Ce que révèle cette cartographie

Trois enseignements majeurs se dégagent de cette analyse.

L'omnicanalité reste un privilège. Avec seulement 3,4 % d'e-commerçants véritablement omnicanaux, la France est encore loin du « commerce unifié » promis par les éditeurs de solutions. La complexité technique, logistique et financière de la distribution multi-canal reste un frein majeur pour l'immense majorité des acteurs.

Le retail physique n'est pas mort — il est sous-exploité. 46 % des e-commerçants ont au moins une boutique, mais seuls 7,5 % d'entre eux ont aussi investi les marketplaces. Le potentiel de croissance est là : les acteurs qui franchissent le pas affichent un trafic web médian 10x supérieur.

Les marketplaces sont un jeu de spécialistes. Cdiscount et Amazon captent l'essentiel du flux, mais les marketplaces verticales (Leroy Merlin, Castorama, Decathlon, La Redoute) offrent des opportunités de niche considérables dans le bricolage, le sport et la mode. Les PME les plus agiles, comme happy-garden.fr ou homifab.com, l'ont compris et jonglent avec 5 à 7 plateformes simultanément.
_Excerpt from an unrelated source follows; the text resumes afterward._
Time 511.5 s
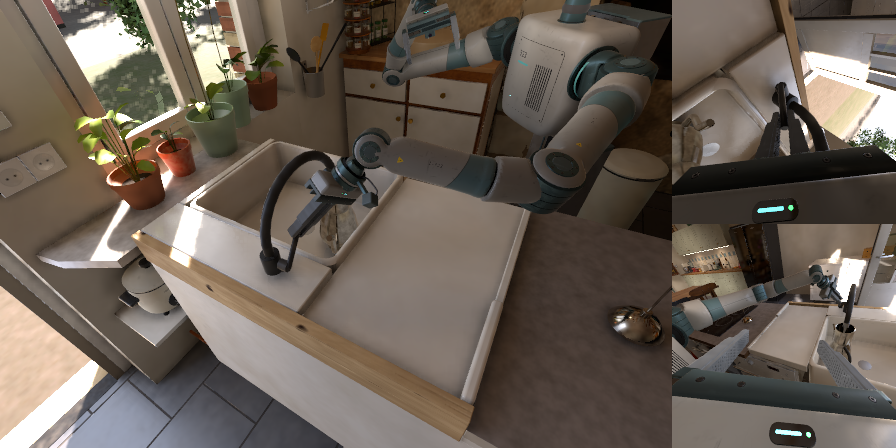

Cette étude croise trois bases de données propriétaires : la base lebot.in de 152 630 sites e-commerce français identifiés par SIREN (rafraîchie mensuellement), une base de 1,7 million d'établissements physiques issus de Google Maps, et une base de plus de 300 000 vendeurs sur 10 marketplaces françaises (dont 20 000+ entreprises françaises). Les rapprochements sont réalisés par SIREN. Les données de trafic sont des estimations moyennes sur 3 mois.